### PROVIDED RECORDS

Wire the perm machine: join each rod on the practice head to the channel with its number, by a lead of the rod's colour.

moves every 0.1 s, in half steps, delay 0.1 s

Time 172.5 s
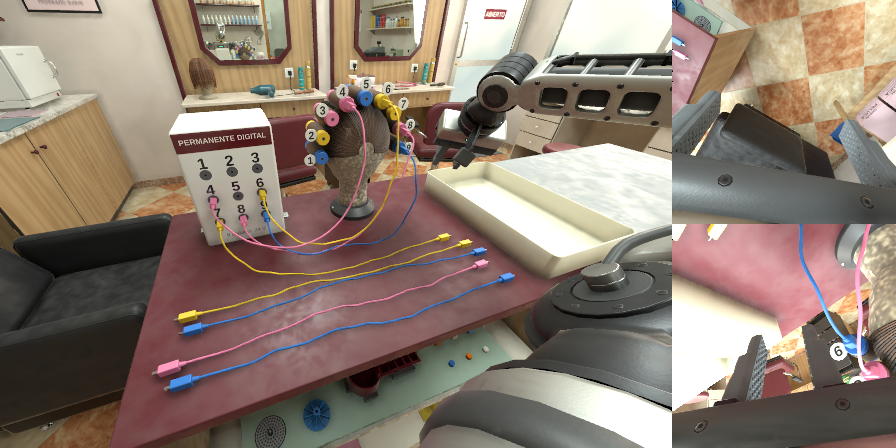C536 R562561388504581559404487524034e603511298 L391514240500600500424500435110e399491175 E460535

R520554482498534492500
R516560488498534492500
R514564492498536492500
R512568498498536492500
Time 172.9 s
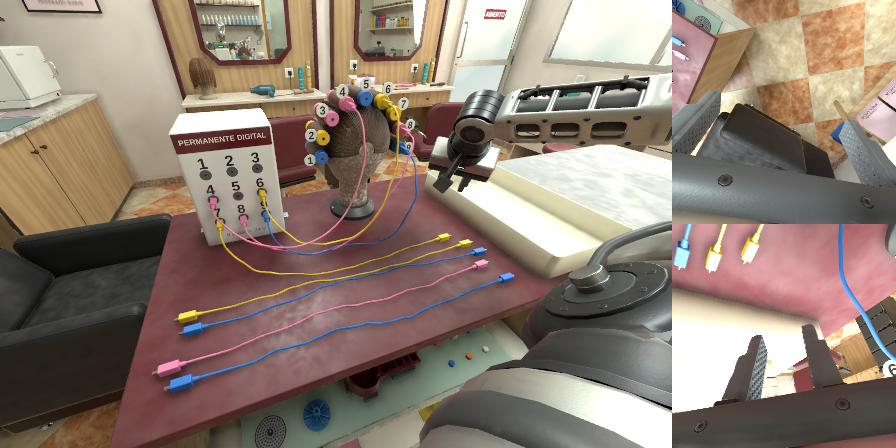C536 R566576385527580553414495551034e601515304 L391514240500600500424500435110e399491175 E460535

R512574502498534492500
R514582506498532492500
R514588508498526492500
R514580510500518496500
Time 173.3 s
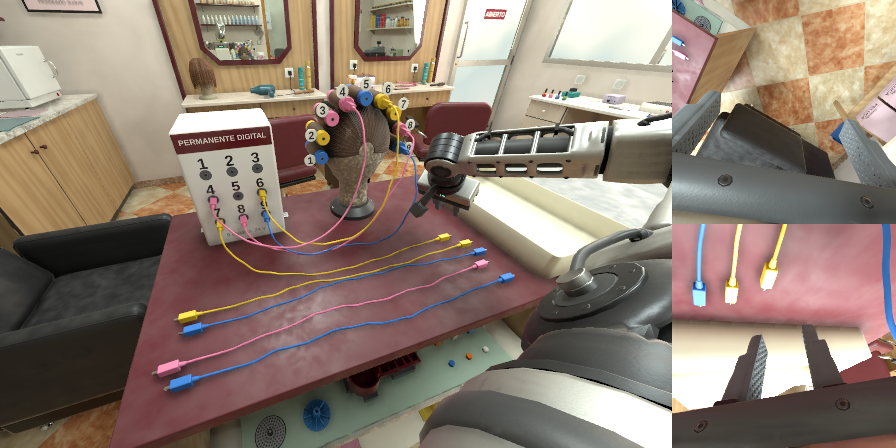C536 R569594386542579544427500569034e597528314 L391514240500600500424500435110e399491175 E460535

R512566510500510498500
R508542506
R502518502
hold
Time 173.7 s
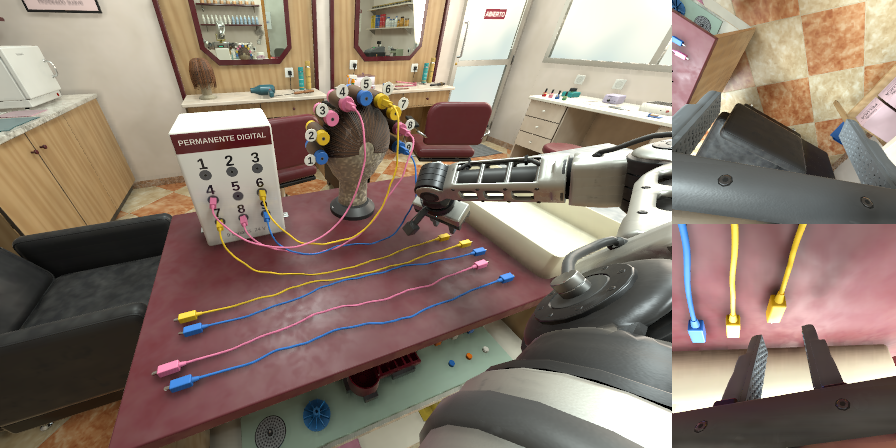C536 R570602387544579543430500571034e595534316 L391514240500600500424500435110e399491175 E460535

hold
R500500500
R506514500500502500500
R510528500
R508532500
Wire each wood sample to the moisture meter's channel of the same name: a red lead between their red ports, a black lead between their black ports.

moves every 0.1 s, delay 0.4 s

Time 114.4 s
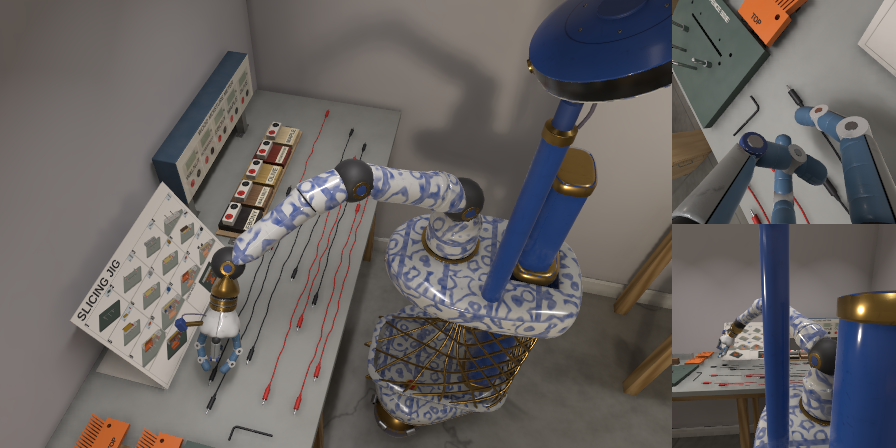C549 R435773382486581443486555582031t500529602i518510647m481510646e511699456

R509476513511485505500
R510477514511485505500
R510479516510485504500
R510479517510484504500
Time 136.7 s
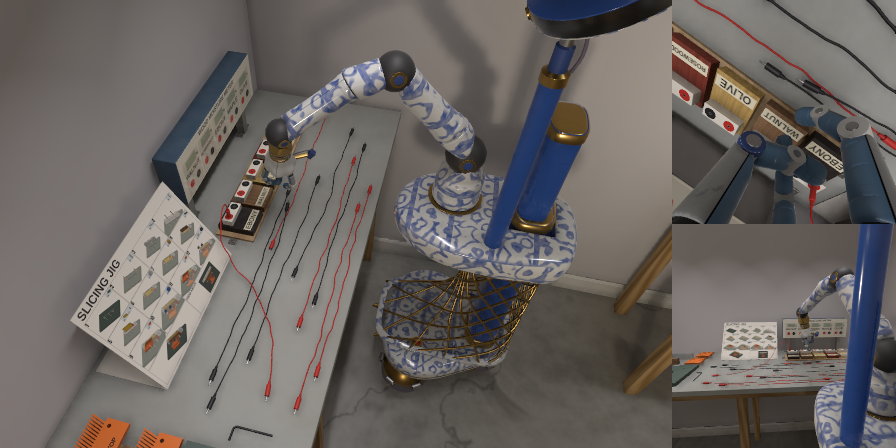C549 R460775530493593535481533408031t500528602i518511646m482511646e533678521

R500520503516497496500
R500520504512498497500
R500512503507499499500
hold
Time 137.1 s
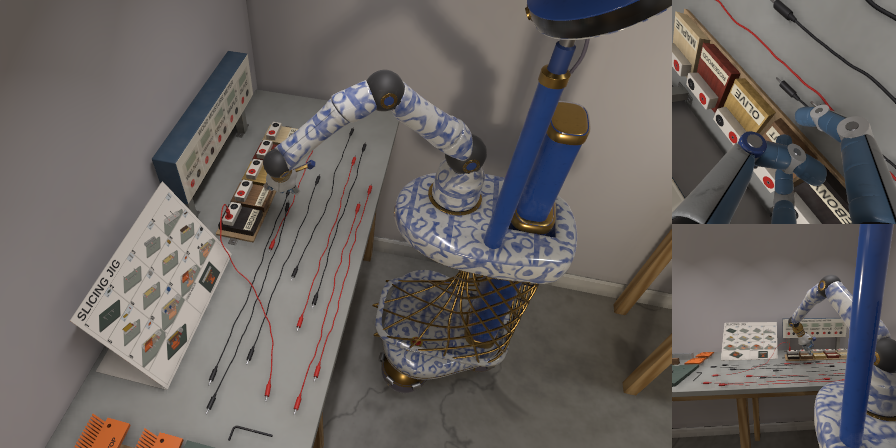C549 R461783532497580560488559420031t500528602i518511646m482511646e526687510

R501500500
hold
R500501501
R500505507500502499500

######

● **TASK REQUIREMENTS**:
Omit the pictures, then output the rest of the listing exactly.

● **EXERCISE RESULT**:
Wire the perm machine: join each rod on the practice head to the channel with its number, by a lead of the rod's colour.

moves every 0.1 s, in half steps, delay 0.1 s

Time 172.5 s
C536 R562561388504581559404487524034e603511298 L391514240500600500424500435110e399491175 E460535

R520554482498534492500
R516560488498534492500
R514564492498536492500
R512568498498536492500
Time 172.9 s
C536 R566576385527580553414495551034e601515304 L391514240500600500424500435110e399491175 E460535

R512574502498534492500
R514582506498532492500
R514588508498526492500
R514580510500518496500
Time 173.3 s
C536 R569594386542579544427500569034e597528314 L391514240500600500424500435110e399491175 E460535

R512566510500510498500
R508542506
R502518502
hold
Time 173.7 s
C536 R570602387544579543430500571034e595534316 L391514240500600500424500435110e399491175 E460535

hold
R500500500
R506514500500502500500
R510528500
R508532500
Wire each wood sample to the moisture meter's channel of the same name: a red lead between their red ports, a black lead between their black ports.

moves every 0.1 s, delay 0.4 s

Time 114.4 s
C549 R435773382486581443486555582031t500529602i518510647m481510646e511699456

R509476513511485505500
R510477514511485505500
R510479516510485504500
R510479517510484504500
Time 136.7 s
C549 R460775530493593535481533408031t500528602i518511646m482511646e533678521

R500520503516497496500
R500520504512498497500
R500512503507499499500
hold
Time 137.1 s
C549 R461783532497580560488559420031t500528602i518511646m482511646e526687510

R501500500
hold
R500501501
R500505507500502499500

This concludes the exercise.